He made a little "Pfft" sound before taking a drink of his wine. "The logical explanation would be that I didn't attend the wedding."
Filia was stuck for a moment. It made sense. She hadn't seen him at the wedding, but assumed he'd be observing from a distance. "So… you showed up at the reception, but not the wedding?" she asked skeptically.
Xellos shrugged. "In my experience, receptions are much more rewarding to attend than weddings." He cast his glance upwards in reflection for a moment. "I think it has something to do with an open bar and the promise of cake."
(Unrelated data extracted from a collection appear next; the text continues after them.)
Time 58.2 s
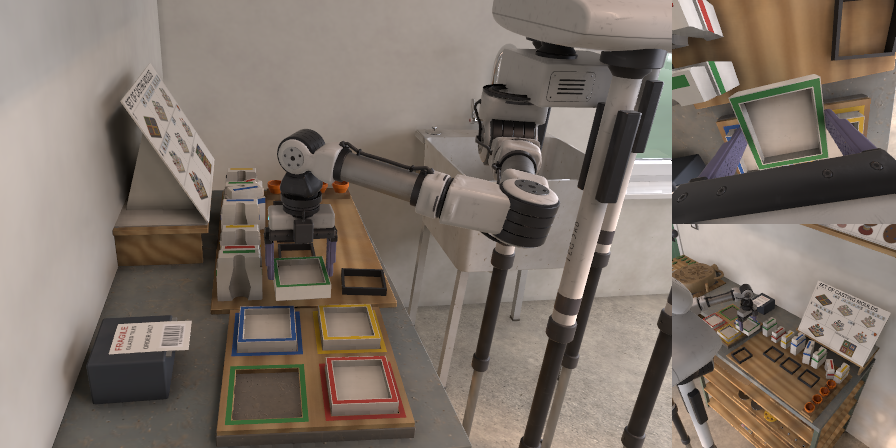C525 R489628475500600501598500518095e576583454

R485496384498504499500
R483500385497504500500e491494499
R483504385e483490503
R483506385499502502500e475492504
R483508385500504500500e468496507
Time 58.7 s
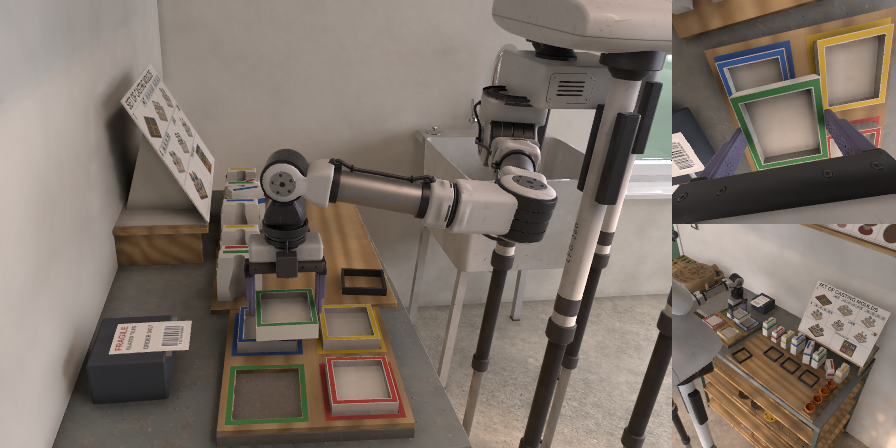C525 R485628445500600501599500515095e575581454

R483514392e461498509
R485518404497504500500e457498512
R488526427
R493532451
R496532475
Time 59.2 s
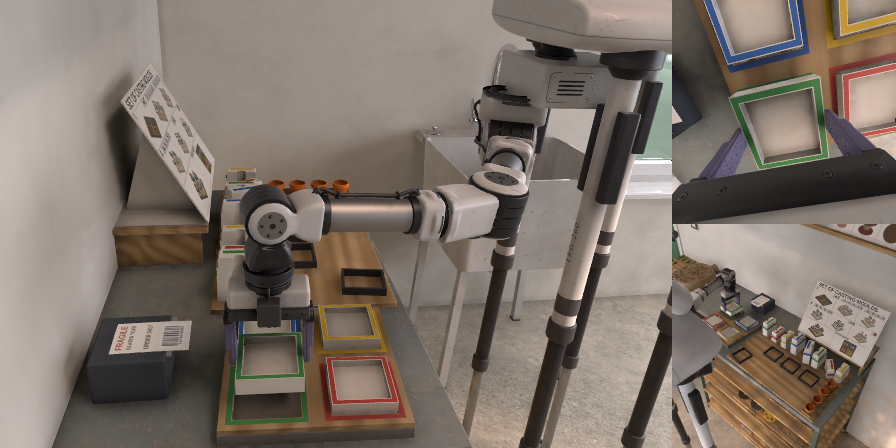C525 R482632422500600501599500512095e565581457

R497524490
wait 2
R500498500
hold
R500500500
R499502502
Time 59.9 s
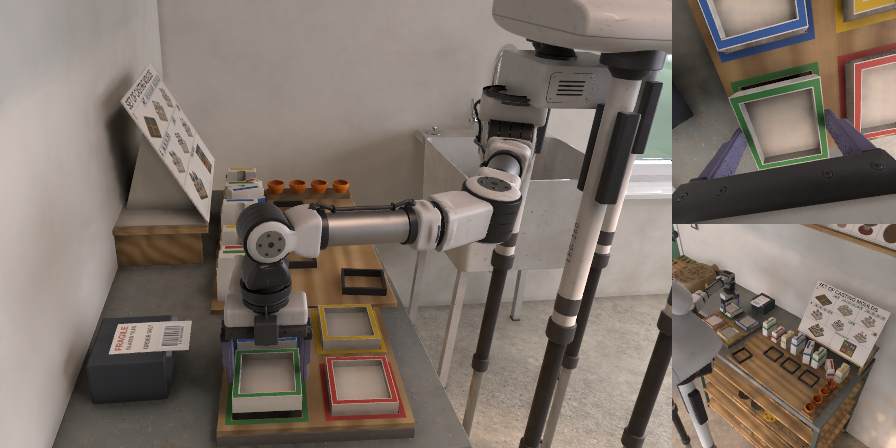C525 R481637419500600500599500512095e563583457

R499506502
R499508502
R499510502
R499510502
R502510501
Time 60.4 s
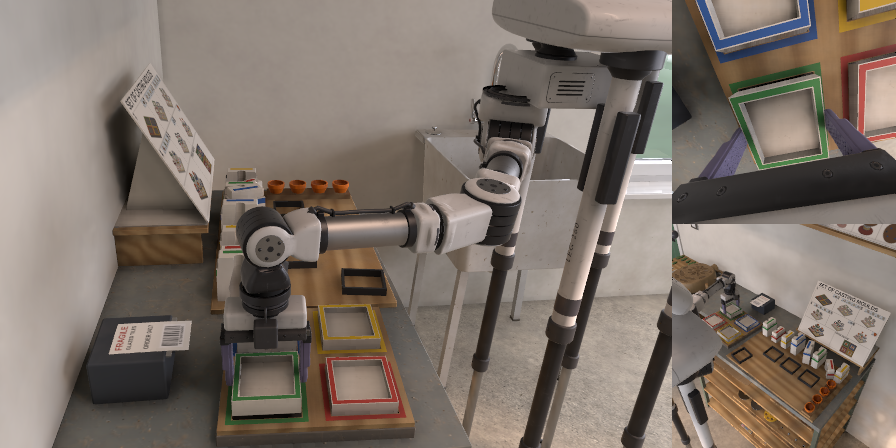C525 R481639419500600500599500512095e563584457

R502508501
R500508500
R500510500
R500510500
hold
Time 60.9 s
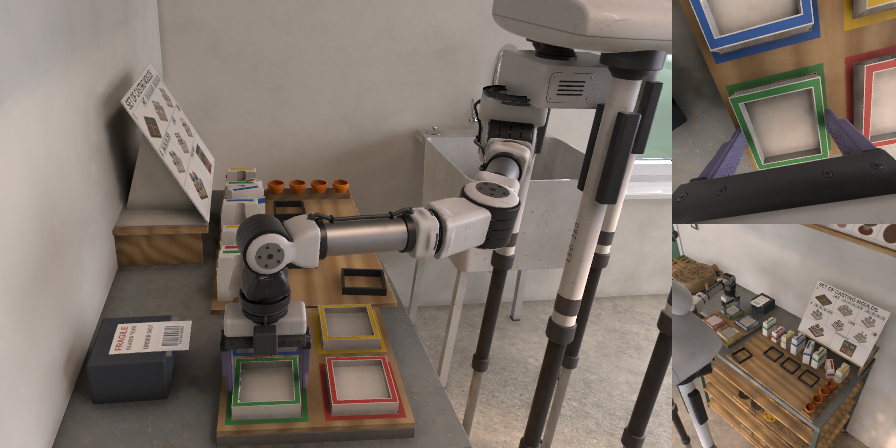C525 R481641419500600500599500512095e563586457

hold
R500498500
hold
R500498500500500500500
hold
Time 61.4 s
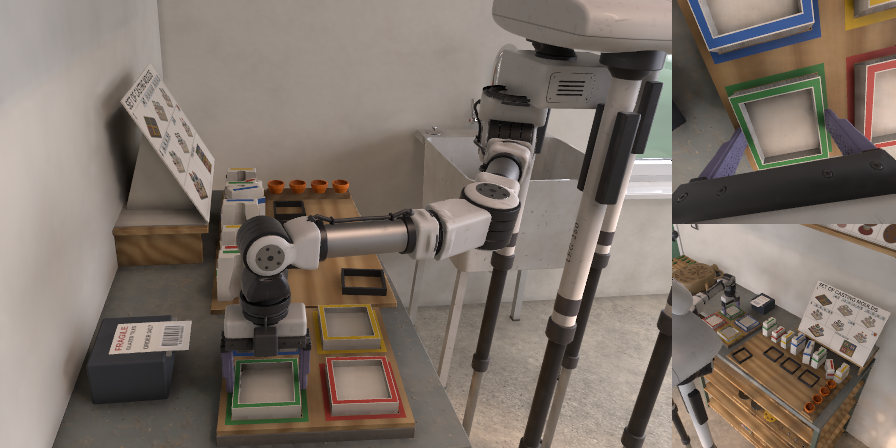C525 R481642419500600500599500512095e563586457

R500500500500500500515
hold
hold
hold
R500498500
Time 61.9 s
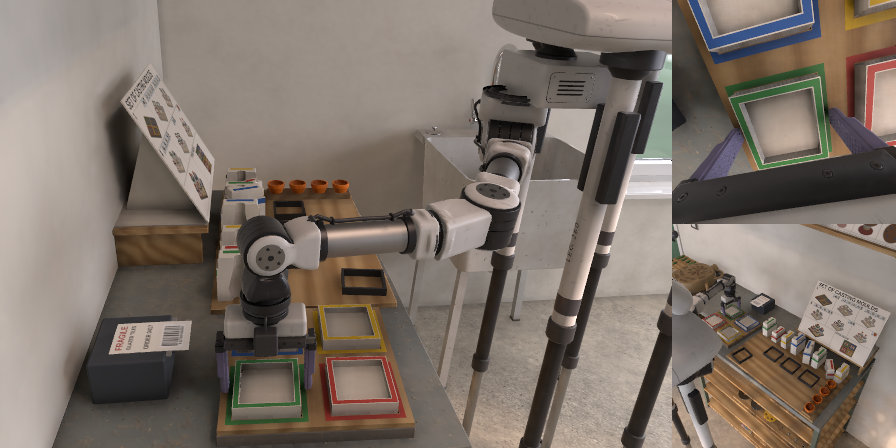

"So you're just here to mooch!" she concluded, not bothering to keep her voice down. "I bet you weren't even invited."
"There was a place already prepared for me when I arrived," he argued. "I think that implies an invitation."
"Ha!" she returned. "Forcing people to plan around your gate-crashing isn't the same as being invited. It couldn't be clearer that you're completely unwanted here!"
He chewed a bite of his chicken thoughtfully. "That is both harsh and unfair," he said after a moment. "But I'll overlook it since it is clear that your aggression is born out of fear of becoming an old maid."
She let out a scoffing noise. "You're out of your mind," she informed him.
Perhaps she would've elaborated, but a cough from the other half of the table turned both their gazes away from each other. "Umm… excuse me?" one of their table mates cut in—a woman with slightly greying hair and a ridiculous hat. Filia couldn't read the woman's name tag from her angle, but it seemed to be quite lengthy. "I don't mean to interrupt," she said, turning toward Xellos with the corners of her mouth drawn down in concern, "but I was wondering… you're not one of those dastardly men who show up at weddings they're not invited to for the sole purpose of taking advantage of the desperation of single women are you?"
Xellos stared at her, momentarily unable to respond. "Um… no," he finally said. "No, I'm not."
The woman across the table dropped her judgmental gaze and stared instead into her soup. "Oh," was all she said. She sounded somewhat disappointed.
Filia realized that her jaw had fallen open at some point in the course of this exchange and attempted, with some difficulty, to correct it. "Is…" she began, not quite sure how to continue as she gave Xellos a horrified look. "Is that one of the 'rewards' of wedding receptions?"
Xellos gave her a weary look. "If it was, Filia, ask yourself this," he responded in a withering tone, "do you think I'd be sitting with you?"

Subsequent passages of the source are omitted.